Slow DFT with CUDA

Non-cuda code runs much faster then CUDA code…

		cv::dft(sourceComplexImage, dft, cv::DftFlags::DFT_COMPLEX_INPUT, 0);

vs

		cv::cuda::Stream Stream;
		cv::cuda::GpuMat gpudft;
		cv::cuda::GpuMat gpusourceComplexImage(sourceComplexImage);
		cv::cuda::dft(gpusourceComplexImage, gpudft, size, cv::DftFlags::DFT_COMPLEX_INPUT, Stream);

		Stream.waitForCompletion();
		gpudft.download(dft);

Any thoughts on why I would expect the CUDA code to run much faster? The dft image size is 640x360.

GPU is RTX2060.

The slowness is in the DFT call not the transfer to or from the CPU.

Aaron

Looks like Nvida changed something in the most recent versions of CUDA, see

an d

When i profile the function the kernels are super quick however it spends >10ms in calls to cuModuleLoadData, cudModuleUnloadData etc.

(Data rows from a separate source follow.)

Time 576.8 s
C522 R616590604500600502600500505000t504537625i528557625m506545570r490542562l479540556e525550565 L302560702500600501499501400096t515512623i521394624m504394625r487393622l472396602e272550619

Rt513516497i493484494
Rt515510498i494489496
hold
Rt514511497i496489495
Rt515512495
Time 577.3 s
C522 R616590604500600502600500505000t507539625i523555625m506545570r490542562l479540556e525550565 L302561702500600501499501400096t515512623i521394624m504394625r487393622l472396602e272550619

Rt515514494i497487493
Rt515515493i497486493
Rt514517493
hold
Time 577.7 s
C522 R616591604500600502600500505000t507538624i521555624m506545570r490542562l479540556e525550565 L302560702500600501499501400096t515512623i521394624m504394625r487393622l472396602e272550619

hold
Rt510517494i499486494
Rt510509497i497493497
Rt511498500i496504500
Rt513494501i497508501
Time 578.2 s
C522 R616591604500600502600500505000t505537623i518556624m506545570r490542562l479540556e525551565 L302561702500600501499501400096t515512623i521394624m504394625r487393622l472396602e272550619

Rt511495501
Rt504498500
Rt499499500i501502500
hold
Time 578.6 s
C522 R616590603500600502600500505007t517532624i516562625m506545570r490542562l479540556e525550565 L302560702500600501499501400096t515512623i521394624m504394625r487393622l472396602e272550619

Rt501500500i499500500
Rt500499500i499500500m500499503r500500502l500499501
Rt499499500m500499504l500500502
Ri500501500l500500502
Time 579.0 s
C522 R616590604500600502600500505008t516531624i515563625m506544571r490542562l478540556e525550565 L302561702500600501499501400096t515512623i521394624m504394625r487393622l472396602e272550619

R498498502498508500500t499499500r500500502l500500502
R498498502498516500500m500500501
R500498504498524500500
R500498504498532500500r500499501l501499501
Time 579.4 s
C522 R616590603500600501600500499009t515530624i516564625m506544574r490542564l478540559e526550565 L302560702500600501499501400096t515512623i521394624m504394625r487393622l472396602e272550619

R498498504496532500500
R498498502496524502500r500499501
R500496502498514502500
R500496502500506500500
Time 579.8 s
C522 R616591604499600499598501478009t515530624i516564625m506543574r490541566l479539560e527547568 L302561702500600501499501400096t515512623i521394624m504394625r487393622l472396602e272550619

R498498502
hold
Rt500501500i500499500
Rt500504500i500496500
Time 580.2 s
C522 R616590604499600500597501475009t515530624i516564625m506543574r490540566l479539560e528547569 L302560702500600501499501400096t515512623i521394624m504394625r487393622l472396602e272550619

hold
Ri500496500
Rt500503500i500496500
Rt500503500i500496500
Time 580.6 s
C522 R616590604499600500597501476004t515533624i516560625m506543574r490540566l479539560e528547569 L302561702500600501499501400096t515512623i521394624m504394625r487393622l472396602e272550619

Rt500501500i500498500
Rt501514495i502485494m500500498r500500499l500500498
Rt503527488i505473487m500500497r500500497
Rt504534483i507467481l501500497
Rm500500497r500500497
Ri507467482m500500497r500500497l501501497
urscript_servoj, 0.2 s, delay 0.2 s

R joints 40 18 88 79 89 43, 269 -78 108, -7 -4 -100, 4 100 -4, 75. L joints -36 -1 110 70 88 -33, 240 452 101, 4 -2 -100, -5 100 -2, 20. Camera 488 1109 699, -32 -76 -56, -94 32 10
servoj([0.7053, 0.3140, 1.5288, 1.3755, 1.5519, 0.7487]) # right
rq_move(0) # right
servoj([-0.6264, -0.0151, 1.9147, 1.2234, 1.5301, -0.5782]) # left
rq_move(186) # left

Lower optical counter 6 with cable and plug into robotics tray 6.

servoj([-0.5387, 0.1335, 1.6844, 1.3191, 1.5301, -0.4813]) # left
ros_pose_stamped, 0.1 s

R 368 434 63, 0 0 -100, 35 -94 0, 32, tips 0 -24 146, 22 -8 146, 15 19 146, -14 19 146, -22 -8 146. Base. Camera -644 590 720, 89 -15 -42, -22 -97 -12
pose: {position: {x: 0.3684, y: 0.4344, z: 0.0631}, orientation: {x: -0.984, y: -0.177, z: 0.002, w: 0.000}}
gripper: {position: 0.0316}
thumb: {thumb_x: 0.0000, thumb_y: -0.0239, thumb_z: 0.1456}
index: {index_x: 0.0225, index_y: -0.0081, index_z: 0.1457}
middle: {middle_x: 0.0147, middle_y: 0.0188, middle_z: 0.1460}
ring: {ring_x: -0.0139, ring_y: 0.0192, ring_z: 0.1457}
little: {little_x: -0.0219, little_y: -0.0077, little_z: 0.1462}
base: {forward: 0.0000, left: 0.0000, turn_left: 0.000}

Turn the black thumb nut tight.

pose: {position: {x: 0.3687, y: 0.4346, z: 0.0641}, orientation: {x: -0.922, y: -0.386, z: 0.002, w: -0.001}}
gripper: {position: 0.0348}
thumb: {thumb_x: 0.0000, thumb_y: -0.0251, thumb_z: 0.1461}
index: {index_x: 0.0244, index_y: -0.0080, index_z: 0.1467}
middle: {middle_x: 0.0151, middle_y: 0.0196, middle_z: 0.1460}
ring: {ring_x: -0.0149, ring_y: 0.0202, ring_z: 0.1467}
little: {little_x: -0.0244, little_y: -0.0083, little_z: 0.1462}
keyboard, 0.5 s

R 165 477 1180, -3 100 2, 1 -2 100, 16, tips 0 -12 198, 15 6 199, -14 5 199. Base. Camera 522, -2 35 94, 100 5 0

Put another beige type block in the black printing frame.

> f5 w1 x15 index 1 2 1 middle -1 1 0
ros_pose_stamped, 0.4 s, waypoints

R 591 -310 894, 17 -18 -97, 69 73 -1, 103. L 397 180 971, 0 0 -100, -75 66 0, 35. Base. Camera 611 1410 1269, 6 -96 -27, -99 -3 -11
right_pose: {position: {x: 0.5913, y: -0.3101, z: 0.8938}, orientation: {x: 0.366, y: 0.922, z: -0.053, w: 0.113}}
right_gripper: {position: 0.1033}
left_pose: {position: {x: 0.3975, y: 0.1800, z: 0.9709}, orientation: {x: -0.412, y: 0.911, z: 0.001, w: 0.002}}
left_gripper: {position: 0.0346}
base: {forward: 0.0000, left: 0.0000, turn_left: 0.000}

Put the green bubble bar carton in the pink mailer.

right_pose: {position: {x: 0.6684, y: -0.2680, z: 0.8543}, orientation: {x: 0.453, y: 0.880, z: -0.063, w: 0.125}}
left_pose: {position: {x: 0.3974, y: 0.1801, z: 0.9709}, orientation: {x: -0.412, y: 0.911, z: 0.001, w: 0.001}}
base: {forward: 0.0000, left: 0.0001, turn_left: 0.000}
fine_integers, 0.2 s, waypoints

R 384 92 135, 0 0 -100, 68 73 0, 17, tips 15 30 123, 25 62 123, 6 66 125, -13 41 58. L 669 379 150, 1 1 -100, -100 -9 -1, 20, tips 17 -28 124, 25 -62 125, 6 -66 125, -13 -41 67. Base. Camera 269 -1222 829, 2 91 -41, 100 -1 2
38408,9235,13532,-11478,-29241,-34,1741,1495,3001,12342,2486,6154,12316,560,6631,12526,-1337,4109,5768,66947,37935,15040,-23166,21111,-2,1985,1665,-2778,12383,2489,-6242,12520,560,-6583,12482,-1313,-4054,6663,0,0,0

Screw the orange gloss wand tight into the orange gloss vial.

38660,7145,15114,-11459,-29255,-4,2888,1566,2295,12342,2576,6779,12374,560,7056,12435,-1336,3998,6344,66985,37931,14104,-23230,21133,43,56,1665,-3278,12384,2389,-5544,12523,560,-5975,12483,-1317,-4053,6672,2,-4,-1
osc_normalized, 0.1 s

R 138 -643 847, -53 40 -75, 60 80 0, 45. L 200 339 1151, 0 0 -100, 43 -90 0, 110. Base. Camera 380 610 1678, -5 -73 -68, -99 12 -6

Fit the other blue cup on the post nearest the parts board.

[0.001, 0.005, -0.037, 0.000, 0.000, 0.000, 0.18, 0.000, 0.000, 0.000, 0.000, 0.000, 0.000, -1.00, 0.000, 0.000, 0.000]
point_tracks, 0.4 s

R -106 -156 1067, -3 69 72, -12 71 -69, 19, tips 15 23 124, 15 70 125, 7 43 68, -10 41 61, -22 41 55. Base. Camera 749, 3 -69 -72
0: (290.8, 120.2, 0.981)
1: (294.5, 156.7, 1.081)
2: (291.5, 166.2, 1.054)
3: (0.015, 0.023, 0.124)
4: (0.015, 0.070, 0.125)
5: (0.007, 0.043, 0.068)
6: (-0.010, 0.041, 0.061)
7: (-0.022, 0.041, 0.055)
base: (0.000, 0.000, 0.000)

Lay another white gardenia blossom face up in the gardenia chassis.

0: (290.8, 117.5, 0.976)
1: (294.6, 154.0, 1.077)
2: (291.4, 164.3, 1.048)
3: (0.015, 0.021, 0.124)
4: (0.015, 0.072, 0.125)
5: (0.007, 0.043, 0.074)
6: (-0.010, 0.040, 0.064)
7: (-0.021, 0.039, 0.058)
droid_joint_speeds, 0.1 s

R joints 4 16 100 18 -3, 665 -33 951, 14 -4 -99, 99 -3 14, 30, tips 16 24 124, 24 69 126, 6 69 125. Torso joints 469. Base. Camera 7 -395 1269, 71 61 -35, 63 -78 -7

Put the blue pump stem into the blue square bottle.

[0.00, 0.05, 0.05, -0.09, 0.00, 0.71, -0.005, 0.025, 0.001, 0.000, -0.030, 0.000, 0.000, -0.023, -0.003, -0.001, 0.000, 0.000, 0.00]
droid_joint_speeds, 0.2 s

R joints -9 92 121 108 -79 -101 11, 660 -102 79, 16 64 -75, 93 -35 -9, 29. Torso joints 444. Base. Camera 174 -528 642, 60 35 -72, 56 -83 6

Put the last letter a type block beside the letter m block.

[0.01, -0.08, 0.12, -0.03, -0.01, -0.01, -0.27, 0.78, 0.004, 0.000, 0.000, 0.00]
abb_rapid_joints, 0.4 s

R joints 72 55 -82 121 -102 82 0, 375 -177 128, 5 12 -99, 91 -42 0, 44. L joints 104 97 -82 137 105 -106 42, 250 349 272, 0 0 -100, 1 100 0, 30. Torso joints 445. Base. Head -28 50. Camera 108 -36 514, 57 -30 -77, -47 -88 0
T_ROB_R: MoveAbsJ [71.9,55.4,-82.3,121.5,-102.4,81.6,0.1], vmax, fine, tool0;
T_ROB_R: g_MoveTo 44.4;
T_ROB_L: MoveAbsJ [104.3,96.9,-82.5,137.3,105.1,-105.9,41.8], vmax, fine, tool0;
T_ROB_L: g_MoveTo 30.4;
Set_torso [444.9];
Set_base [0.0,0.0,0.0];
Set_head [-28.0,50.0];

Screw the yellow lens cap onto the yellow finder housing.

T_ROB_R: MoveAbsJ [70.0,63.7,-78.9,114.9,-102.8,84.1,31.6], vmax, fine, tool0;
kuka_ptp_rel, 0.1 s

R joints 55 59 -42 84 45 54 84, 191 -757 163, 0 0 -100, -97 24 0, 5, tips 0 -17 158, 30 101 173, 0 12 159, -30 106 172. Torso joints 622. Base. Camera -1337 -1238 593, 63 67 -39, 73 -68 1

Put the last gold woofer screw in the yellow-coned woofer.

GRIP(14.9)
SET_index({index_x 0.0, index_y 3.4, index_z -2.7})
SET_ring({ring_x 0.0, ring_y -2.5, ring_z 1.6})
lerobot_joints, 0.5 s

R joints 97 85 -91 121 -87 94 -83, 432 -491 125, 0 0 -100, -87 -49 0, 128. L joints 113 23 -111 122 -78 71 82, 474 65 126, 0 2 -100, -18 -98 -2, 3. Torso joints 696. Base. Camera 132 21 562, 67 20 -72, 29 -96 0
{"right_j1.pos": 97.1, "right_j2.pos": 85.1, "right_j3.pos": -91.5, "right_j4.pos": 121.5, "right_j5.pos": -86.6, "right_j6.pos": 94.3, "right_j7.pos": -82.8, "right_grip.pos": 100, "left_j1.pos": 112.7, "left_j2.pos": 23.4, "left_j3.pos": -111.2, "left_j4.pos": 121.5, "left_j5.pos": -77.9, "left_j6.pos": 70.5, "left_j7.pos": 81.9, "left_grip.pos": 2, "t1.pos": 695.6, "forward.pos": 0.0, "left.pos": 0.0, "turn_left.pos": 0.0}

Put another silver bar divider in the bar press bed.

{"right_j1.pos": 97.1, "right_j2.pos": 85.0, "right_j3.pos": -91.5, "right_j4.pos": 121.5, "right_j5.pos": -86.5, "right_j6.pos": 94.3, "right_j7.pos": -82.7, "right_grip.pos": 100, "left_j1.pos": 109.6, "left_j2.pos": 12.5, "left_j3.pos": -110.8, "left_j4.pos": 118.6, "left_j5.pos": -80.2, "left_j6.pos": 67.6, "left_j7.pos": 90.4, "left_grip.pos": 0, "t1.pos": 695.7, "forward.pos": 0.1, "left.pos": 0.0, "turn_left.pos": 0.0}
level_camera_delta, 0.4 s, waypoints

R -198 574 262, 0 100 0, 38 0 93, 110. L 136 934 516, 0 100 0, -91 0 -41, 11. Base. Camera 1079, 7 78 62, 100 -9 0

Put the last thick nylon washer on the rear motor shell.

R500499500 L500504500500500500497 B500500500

You could try reverting to CUDA 11.0 to see if that improves your performance.

I just tested the performance test

opencv_perf_cudaarithm.exe --gtest_filter=Sz_Flags_Dft.Dft/0

compiled against CUDA 11.0 and 11.4. The performace on CUDA 11.0 was 25x better, results below:

CUDA 11.0
[ RUN ] Sz_Flags_Dft.Dft/0, where GetParam() = (1280x720, 0)
[ PERFSTAT ] (samples=25 mean=25.80 median=25.73 min=24.68 stddev=0.66 (2.5%))

CUDA 11.4
[ RUN ] Sz_Flags_Dft.Dft/0, where GetParam() = (1280x720, 0)
[ PERFSTAT ] (samples=13 mean=1.18 median=1.19 min=1.10 stddev=0.03 (2.9%))

This may not be enough to make the CUDA varient faster than the CPU one on your system with the sizes your using but it should bring them closer together.